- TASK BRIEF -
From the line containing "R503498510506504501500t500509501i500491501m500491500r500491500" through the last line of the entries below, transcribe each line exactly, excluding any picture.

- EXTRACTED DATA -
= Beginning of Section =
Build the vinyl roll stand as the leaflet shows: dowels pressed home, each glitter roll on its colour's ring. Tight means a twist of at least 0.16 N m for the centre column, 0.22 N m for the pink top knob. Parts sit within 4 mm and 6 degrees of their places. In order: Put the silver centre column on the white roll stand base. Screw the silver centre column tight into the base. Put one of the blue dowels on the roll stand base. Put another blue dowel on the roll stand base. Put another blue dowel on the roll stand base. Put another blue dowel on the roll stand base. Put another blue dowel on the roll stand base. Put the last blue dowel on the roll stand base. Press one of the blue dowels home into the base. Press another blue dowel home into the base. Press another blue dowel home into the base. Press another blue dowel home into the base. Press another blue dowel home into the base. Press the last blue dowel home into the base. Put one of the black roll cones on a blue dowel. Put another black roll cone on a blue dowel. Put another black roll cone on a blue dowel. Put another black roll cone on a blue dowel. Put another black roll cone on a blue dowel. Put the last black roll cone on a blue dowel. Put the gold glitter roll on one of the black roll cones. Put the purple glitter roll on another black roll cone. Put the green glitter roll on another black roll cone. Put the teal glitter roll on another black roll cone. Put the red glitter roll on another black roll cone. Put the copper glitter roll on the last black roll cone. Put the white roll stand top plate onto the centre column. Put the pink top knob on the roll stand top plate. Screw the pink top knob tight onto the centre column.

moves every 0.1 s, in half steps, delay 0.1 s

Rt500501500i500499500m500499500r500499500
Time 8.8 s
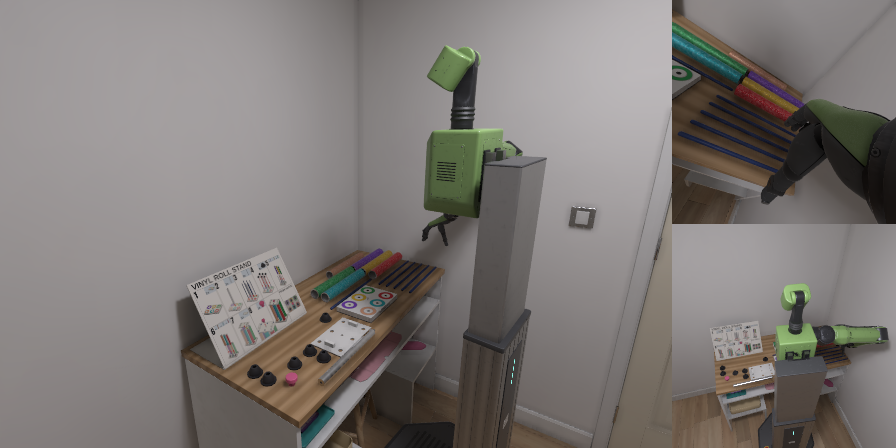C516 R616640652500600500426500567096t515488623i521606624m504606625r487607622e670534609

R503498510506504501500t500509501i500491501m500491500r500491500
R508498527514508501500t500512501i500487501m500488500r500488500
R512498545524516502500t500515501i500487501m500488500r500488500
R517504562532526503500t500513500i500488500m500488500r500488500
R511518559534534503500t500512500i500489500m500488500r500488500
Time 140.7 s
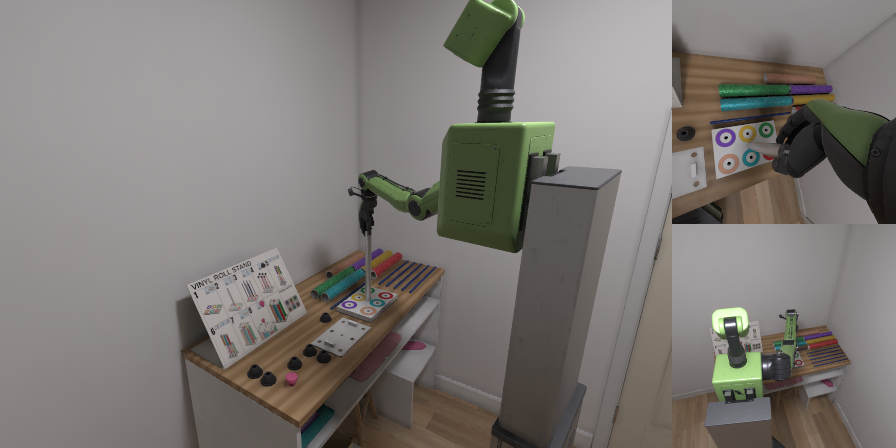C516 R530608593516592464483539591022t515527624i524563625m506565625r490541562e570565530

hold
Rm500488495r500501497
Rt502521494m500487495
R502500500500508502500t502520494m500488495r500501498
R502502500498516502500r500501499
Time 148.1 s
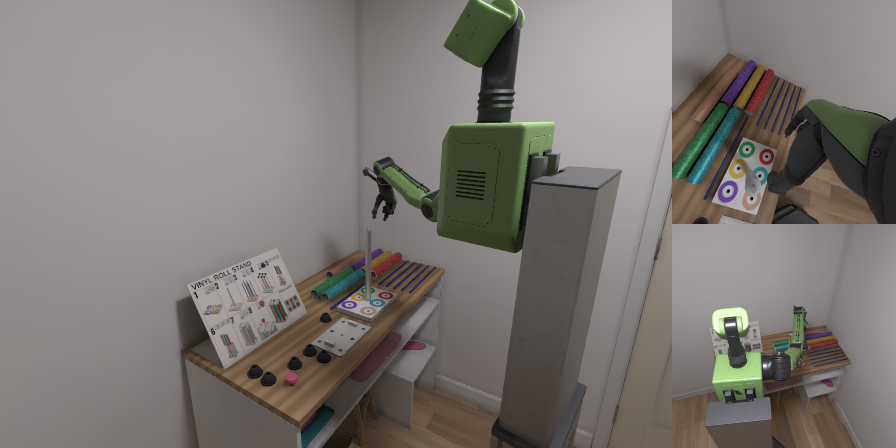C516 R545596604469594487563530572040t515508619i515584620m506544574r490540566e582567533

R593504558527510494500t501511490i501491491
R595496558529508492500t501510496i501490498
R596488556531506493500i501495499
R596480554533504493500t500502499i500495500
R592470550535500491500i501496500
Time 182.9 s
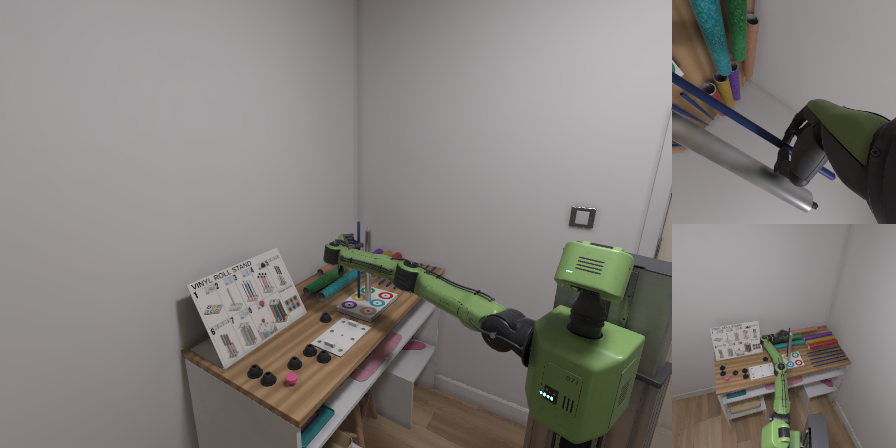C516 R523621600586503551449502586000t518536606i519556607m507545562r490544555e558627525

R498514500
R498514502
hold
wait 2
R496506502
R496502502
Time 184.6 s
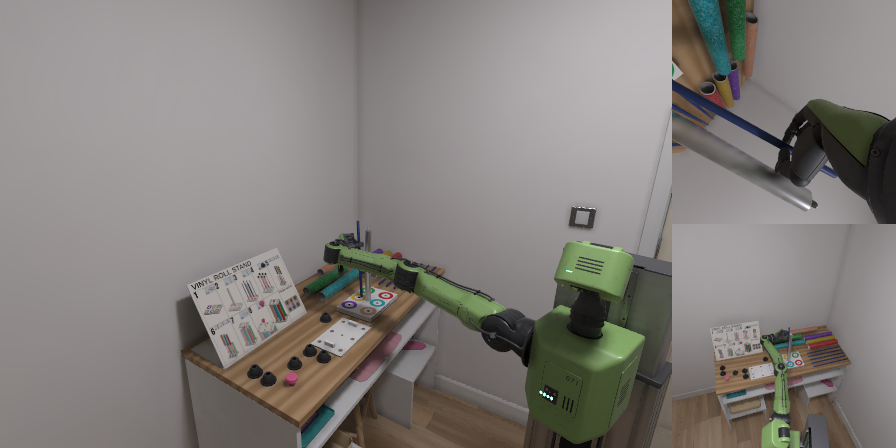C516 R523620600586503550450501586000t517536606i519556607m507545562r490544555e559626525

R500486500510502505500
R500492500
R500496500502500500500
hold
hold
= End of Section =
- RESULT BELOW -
R503498510506504501500t500509501i500491501m500491500r500491500
R508498527514508501500t500512501i500487501m500488500r500488500
R512498545524516502500t500515501i500487501m500488500r500488500
R517504562532526503500t500513500i500488500m500488500r500488500
R511518559534534503500t500512500i500489500m500488500r500488500
Time 140.7 s
C516 R530608593516592464483539591022t515527624i524563625m506565625r490541562e570565530

hold
Rm500488495r500501497
Rt502521494m500487495
R502500500500508502500t502520494m500488495r500501498
R502502500498516502500r500501499
Time 148.1 s
C516 R545596604469594487563530572040t515508619i515584620m506544574r490540566e582567533

R593504558527510494500t501511490i501491491
R595496558529508492500t501510496i501490498
R596488556531506493500i501495499
R596480554533504493500t500502499i500495500
R592470550535500491500i501496500
Time 182.9 s
C516 R523621600586503551449502586000t518536606i519556607m507545562r490544555e558627525

R498514500
R498514502
hold
wait 2
R496506502
R496502502
Time 184.6 s
C516 R523620600586503550450501586000t517536606i519556607m507545562r490544555e559626525

R500486500510502505500
R500492500
R500496500502500500500
hold
hold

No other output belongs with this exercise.